Correspondent: And again it becomes completely, ridiculously violent. But there is something about the propinquity of the dollar amount that you keep coming back to in your work. What is it about money? And what is it about a specific figure like this?
Auster: It’s funny. I never, never thought about that. Wow. Well, listen, money’s important. Everyone cares about money. And when you don’t have money, money becomes the overriding obsession of your life. I wrote a whole book about that.
Correspondent: Yeah.
Auster: Hand to Mouth. And the only good thing about making money is that you don’t have to think about money. It’s the only value. Because if you don’t have it, you’re crushed. And for a long period in my life, I was crushed. And so maybe this is a reflection of those tough years. I don’t know. I don’t know.
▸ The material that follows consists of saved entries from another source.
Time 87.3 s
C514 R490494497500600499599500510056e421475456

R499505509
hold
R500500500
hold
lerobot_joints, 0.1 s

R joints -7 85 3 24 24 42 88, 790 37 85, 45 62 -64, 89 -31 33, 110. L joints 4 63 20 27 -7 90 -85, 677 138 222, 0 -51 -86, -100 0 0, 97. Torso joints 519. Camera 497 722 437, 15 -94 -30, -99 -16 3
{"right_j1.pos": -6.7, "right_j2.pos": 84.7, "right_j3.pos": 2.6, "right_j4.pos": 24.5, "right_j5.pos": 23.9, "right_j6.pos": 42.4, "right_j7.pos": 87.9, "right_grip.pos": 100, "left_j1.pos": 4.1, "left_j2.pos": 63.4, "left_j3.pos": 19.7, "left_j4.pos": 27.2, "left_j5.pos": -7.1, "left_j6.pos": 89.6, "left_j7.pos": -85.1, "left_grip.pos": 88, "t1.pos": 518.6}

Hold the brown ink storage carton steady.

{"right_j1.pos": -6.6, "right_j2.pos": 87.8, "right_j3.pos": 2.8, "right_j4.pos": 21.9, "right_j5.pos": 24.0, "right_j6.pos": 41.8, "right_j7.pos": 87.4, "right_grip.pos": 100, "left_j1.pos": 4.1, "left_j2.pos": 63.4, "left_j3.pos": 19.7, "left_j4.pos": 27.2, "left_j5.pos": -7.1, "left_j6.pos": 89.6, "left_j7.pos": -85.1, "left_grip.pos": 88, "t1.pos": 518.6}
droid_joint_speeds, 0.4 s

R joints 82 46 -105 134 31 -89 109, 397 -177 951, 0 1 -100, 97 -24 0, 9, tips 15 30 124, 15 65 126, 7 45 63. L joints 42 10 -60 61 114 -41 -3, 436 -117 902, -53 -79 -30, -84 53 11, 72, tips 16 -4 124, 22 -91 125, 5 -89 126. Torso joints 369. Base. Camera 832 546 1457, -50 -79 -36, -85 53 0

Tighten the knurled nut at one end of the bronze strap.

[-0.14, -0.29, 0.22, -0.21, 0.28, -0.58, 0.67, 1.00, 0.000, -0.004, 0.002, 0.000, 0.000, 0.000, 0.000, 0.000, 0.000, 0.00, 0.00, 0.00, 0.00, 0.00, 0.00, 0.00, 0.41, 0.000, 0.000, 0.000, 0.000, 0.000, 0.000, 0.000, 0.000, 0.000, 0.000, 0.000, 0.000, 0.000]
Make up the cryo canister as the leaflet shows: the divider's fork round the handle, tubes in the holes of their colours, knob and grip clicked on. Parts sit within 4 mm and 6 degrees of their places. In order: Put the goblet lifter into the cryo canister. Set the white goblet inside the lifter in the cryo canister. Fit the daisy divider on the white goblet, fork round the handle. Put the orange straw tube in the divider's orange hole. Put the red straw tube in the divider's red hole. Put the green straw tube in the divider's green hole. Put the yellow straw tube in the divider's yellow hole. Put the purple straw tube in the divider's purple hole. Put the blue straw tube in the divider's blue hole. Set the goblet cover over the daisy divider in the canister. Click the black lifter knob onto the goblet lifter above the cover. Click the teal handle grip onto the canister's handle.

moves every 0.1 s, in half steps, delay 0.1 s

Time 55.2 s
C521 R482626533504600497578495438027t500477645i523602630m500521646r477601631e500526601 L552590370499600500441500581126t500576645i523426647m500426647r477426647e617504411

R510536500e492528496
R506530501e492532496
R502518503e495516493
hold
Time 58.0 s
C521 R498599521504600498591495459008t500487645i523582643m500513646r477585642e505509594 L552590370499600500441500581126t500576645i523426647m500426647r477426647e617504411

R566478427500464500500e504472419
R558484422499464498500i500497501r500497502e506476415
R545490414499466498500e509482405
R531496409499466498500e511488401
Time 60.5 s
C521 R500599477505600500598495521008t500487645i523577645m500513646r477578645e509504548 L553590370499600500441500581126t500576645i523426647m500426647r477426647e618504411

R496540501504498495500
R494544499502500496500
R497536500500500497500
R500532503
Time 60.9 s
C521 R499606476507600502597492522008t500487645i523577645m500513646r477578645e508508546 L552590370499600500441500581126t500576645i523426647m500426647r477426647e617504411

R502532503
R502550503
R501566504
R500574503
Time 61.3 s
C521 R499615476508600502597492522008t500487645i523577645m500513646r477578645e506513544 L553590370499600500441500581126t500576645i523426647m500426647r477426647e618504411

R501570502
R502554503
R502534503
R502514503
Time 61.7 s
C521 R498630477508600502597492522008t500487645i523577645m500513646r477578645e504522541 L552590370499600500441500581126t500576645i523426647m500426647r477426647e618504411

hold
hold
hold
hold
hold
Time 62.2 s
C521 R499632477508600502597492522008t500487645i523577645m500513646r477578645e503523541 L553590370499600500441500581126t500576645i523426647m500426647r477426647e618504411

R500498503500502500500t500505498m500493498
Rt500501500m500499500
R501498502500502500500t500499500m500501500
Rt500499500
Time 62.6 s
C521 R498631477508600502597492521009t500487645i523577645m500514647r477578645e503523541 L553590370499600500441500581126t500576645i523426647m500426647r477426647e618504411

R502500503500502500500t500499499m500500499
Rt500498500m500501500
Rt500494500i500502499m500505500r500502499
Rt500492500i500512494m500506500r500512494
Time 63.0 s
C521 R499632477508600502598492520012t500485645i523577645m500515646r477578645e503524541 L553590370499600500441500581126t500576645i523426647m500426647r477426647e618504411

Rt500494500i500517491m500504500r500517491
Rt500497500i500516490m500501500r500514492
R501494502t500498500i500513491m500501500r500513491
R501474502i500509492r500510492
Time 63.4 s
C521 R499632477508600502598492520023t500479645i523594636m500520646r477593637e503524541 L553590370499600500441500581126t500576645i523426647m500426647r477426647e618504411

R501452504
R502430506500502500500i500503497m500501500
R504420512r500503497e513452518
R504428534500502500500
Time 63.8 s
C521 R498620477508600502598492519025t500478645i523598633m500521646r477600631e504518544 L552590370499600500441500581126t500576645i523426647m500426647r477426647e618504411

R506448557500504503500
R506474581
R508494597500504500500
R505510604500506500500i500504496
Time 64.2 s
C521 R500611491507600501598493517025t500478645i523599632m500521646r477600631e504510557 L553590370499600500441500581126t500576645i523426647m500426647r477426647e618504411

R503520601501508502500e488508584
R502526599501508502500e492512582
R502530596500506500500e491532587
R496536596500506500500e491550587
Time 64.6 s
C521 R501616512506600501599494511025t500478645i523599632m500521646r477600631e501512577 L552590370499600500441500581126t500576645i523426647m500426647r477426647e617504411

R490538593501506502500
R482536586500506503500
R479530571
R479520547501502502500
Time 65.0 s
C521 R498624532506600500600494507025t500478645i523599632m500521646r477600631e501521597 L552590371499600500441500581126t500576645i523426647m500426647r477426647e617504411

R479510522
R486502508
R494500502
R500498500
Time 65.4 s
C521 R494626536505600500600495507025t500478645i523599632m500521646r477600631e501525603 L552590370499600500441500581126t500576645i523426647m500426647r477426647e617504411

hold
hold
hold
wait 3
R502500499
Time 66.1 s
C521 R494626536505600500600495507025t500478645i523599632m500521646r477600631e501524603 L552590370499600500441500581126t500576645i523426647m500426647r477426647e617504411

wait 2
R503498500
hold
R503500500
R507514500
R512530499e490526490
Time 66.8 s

Correspondent: Or maybe there is something absurd about a specific dollar amount or something. I mean, certainly, when I go to a store and I see that something is set at a particular dollar amount or it fluctuates, it becomes a rather ridiculous scenario. Because all you want to do is get that particular object.
Auster: Yes, yes, yes. But often in my books, people don’t have a lot of money in their pockets. So they have to budget themselves carefully.
Correspondent: Well, not always. You tend to have characters like, for example in The Brooklyn Follies, people who have a good windfall to fall back on and who also offer frequently to help pay for things, and their efforts are often rejected out of pride by your supporting characters. And so again, money is this interesting concern. But I’m wondering why you’ve held on to this notion. It’s now thirty years since the events depicted in Hand to Mouth. I mean, is this something you just haven’t forgotten about?
Auster: I guess I haven’t forgotten about it. (laughs)
Correspondent: Do you still pinch pennies to this day?
Auster: No, no, no. Not at all. No, I’m not a tightwad at all.
Correspondent: (laughs)
Auster: I’m generous. I give good tips. It’s just — the way I live my life, ironically enough, is: I don’t want anything. I’m not a consumer. I don’t crave objects. I don’t have a car. We don’t have a country house. We don’t have a boat. We don’t have anything that lots of people have. And I’m not interested. I barely can go shopping for clothes. I find it difficult to walk into stores. The whole thing bores me so much. I guess the only thing that I spend money on is cigars and food and alcohol. Those are the main expenses.
Correspondent: Not books?
Auster: No. Because our library in the house is so bursting, we have no more room. We have things on the floor. And books come into the house at the rate of — you see, three came today for example. I’m pointing to them on the table. So we’re just inundated with books.
Download BSS #231: Paul Auster (MP3)
Comments
4 Responses to “The Bat Segundo Show: Paul Auster”
Leave a Reply
- I'm only up this late because I had too good a time earlier this evening. 6 hrs ago
- RT @rakesprogress Terra Haute Blogger Beginning to Think Lit Blog Co-op Isn't Going to Call http://tiny.cc/moYal 7 hrs ago
- Is it just me or do the pans and zooms in this Paul Auster interview make it look like a creepy surveillance video? http://bit.ly/h9t35 7 hrs ago
- More updates...

Beyond Heaving Bosoms by Sarah Wendell and Candy Tan. The famed writers behind
Alice Fantastic by Maggie Estep. This wild and highly enjoyable narrative involves two sisters (presumably, the third one was still being rented out by Chekhov), a hippie ex-junkie mother who lives with seventeen dogs, a murder, gambling, and libidinous Hollywood actresses who live in Woodstock. But this is the wonderful Maggie Estep we're talking here. And what seems at first like a quirky yarn becomes something unexpectedly moving about connectivity. What I love about Estep's work is the way that she'll juxtapose an extremely astute observation (now that you mention it, why do cab drivers always have somebody to talk with on the phone past midnight?) with an often outrageous story development.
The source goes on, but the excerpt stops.